2. No Genuine Issue of Material Fact

Stage six, Cordova v. Gosar, supra, 719 P.2d at 636, concerns the substantive sufficiency of responsive affidavits. The plaintiff must “come forward with ‘specific facts showing that there is a genuine issue for trial.’ Id. at 636. Here, the plaintiff must come forward with specific evidence of malice or facts which allow an inference of malice in order to preclude judgment as a matter of law that libel or slander did not result from the utterance.

“When a party opposes a motion for summary judgment, it cannot simply rely on its allegations and pleadings, but must affirmatively set forth material opposing facts.” Murray First Thrift & Loan Co. v. N-C Paving, Wyo., 576 P.2d 455, 457 (1978).

Appellees’ brief in support of appellant’s motion for summary judgment argued that as a matter of law summary judgment for appellees was proper upon three offered bases, privilege being the first of the three. Because appellant argued in opposition to summary judgment that “common interest doctrine” (conditionally privileged communication) was nonexistent, appellant did not allege or demónstrate the facts necessary to infer malice.

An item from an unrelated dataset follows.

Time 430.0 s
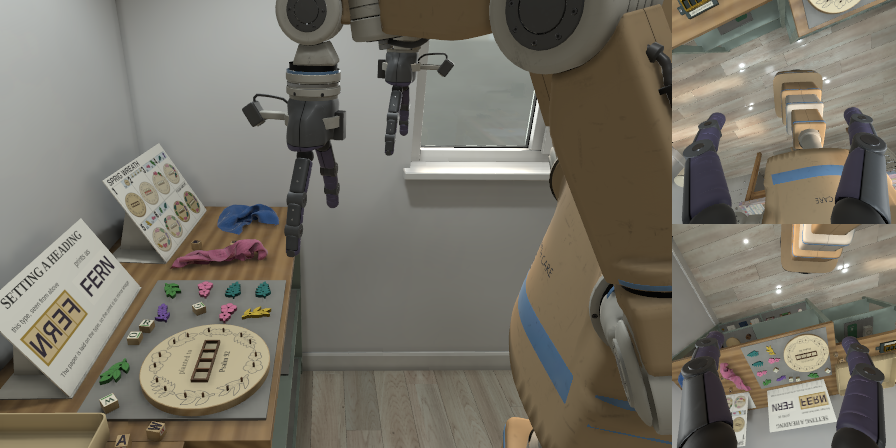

See Phifer v. Foe, supra.

“This court looks at the record from the viewpoint most favorable to the party opposing the motion, giving to him all favorable inferences to be drawn from the facts contained in affidavits, depositions and other proper material appearing in the record.” Reno Livestock Corporation v. Sun Oil Company (Delaware), supra, 638 P.2d at 150.

When plaintiff fails to allege or demonstrate malice because of broader opposition to the lower court’s acceptance of a conditionally privileged communication, we further look to the record for the facts needed to create a genuine issue as to a material fact sufficient factually to question the existence of that conditionally privileged communication. Phifer v. Foe, supra. See also Carter v. Davison, Wyo., 359 P.2d 990 (1961).

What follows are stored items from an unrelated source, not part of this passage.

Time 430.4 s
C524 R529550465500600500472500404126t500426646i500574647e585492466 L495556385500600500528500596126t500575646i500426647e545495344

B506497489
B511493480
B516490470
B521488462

A review of appellant’s affidavit, containing the “Pacts Opposing Summary Judgment,” reveals no material facts negatively placing in issue that existence of a conditionally privileged communication. Appel-lees wanted to be assured of payment for a service to be rendered. The business relationship was not called into dispute by the responsive affidavit nor the right of the insured to seek assurance of prompt premium payment. Also undenied was the affidavit statement of appellees delineating prior difficulty in collecting payments promptly from appellant and ultimate collection of the involved insurance premium by a collection bureau lawsuit.

This court is left to conclude that the communication within its business relationship was conditionally privileged, and that as a matter of law, in the absence of any evidence of malice, see Tavoulareas v. Piro, 817 P.2d 762 (D.C.Cir.1987), no genuine issue of material facts exists, and summary judgment was appropriate. Sylvester v. Armstrong, supra.

Affirmed. 
      
      . Appellant is also before this court on a foreclosure contest, Williams v. First Wyoming Bank N.A., Laramie, No. 87-105, filed April 15, 1987.
     
      
      . In the Wyoming economy of today, the critique of “having financial difficulty' is infrequently noteworthy and seldom untrue.